Birine kendimi tanıtamamamın sebebi bu işte. Ben buyum ben şuyum ben şunu severim şunu sevmem bunu hep böyle yaparım her zaman şunu seçerim küçüklüğümden beri şuraya giderim…bunları hiçbir zaman demedim. Diyemedim. Diyemeyeceğim de. Hiçbir hareketim tercihim hep diyecek kadar genel değil. İstikrarlı değil. Yaşamımda hiçbir şeyin tarihi yok. Tarihsizim.

Gece iyi geceler dedik. Yenmeyen kekler çinko tasta kaldı.

Babam sesini ayarlayamayarak anneme sordu. Hatırlamak için artık çok geç. Değil mi? Annem hiç bakmadığı kadar sivri bir bakışla babamı susturdu Buyurur gibi cevap veriyor daha alçak bir sesle. Bekleyeceğiz. Tabi ki bir gün hatırlayacak.
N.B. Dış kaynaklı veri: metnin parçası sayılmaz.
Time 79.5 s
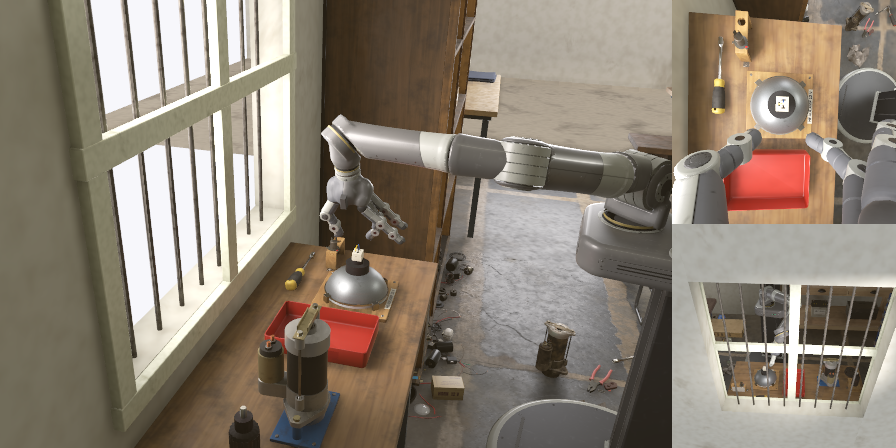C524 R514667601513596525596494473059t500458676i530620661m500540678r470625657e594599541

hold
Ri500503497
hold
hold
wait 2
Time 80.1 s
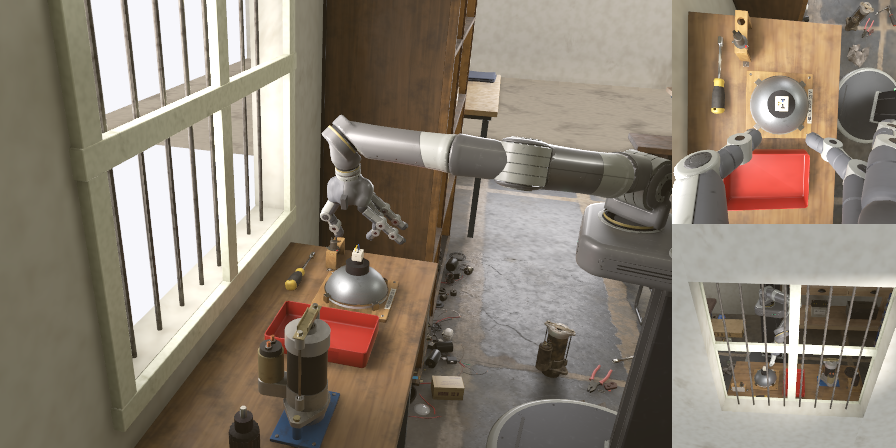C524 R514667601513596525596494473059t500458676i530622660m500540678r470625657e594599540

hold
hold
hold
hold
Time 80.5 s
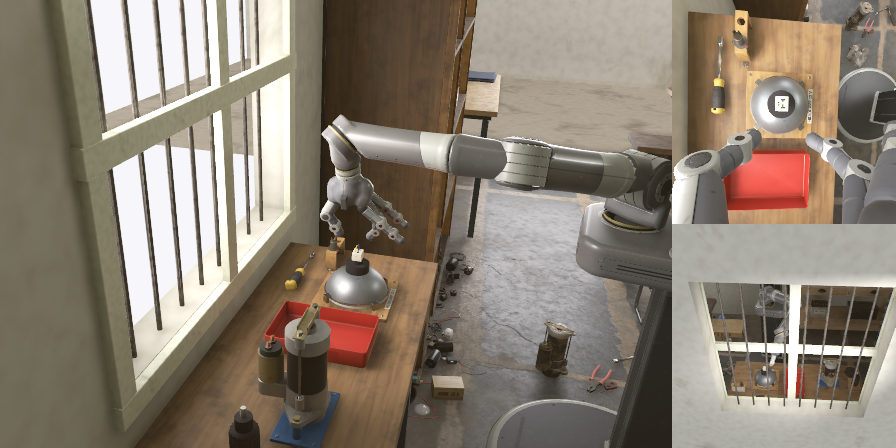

Bir gün. O bir günü beklemeyeceğim. Gece odamda ışığı açmadan eşyalarımı topladım. Geçen gün pikabı uzaktaki yolun kenarına bırakmıştım. Uyandırmadan gazlayıp toz olabilirim. Burayı unutabilirim. Evime gideceğim. Sofada bir erkek çocuğunun içeriden gülümsediği çerçeveyi çantama atıyorum. Evden son kez bir nefes içime çekiyorum. Bu nefes tüm bedenime tüm hücrelerime damarlarıma etime kemiğime işliyor. Böyle düşünmek vicdanımı da rahat ettiriyor. Marşa basıp direksiyonu çeviriyorum. Aynamdan geride kalan eve bakıyorum.

Bir perde kıpırdıyor. Sanki. Ama ışık açılmıyor.

Belliydi diyorlar birbirlerine. Yatmaya devam ediyorlar.